With astonishing rapidity the missions crumbled. The buildings began their decay. The stock was stolen or wandered astray, and in a few years nothing was left save the fast falling walls, rotten timbers and broken tiles. This sudden destruction of California's first civilization may be shown by a single example, that of San Diego de Alcala. In 1831 the mission register recorded the names of 1,506 Indians. At that time the fathers had 1,196 horses, 8,822 head of cattle and 16,681 sheep. Twelve years later, 1843, there was left not an Indian and 48 horses and 100 head of cattle.

In that year the Mexican government sold the missions and the remaining mission property to private individuals at ridiculously low prices. The United States boundary commission of 1854, of which Edward M. Stanton, Secretary of State under President Lincoln, was a member, restored the mission churches and surrounding land to the Archbishop of the Catholic church, Joseph Alemany.

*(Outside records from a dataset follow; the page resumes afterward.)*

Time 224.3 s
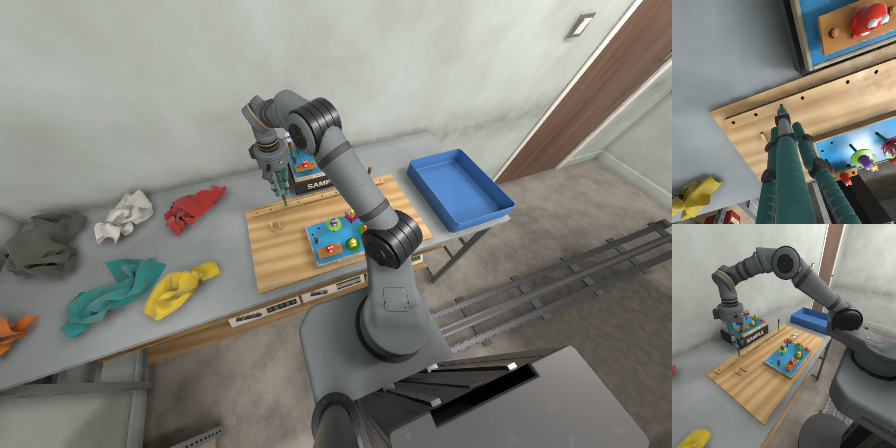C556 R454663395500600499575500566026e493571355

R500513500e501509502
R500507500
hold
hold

  1. Father Ascension, who was with the Viscaino expedition in 1603, celebrated mass in this historic spot. Again was mass celebrated in 1769 by the Portola party. Father Serra was the third padre to there celebrate mass.

    A small wooden cross bearing upon its arms the date June 3, 1770, together with the small oak tree, stood there fore many years. I saw it in 1884. Later the tree and cross were cut down and a full-sized marble statue of Father Serra was erected. There is a similar statue in Golden Gate park. Mrs. Jane L. Stanford also erected at Monterey, upon the summit of the hill, a very handsome and costly marble memorial. It represents Father Serra stepping from a boat to the beach, bearing in his arms a large cross.

  2. This bay (Bodega), together with Point Reyes, was discovered in 1595 by Sebastian Ceremon, a Manila pilot. He named the bay San Francisco and the point, Reyes. Hence the misunderstanding of the navigators and padres in 1769. They confounded the two names and believed that the soldiers had re-discovered the bay named by Ceremon.

  3. This mission building was the largest and best in California. Its walls were built of a soft yellow sandstone, found in that vicinity, which hardens in the air. The cement between the blocks were made of soft mud mixed with finely powdered sea shells. The roof timbers were constructed of small oak trees, transported from the hill upon the shoulders of the Indians. The roof timbers were fastened together with nails imported from Spain. As the supply was limited, the padres made use of long narrow strips of cattle hide. The roof covering was of sun-dried brick, oval shape. Stone steps gave access to the two square built towers, the one a bell tower, the other opening into the choir loft. The halftone shows the old mission in its decay, before it was restored by a redwood shingled roof.

  4. The Golden Gate was so named in 1844 by John C. Fremont.

  5. Some thirty years ago Father Cassova was in charge of the Monterey parish. In looking over some old records he found the register of the death of and burial of Father Serra "on the gospel side." To prove the record correct, workmen were called. Digging at the recorded spot, they found the bodies of Fathers Serra, Crespi and Lasuen. The padre last named was the successor of President Serra.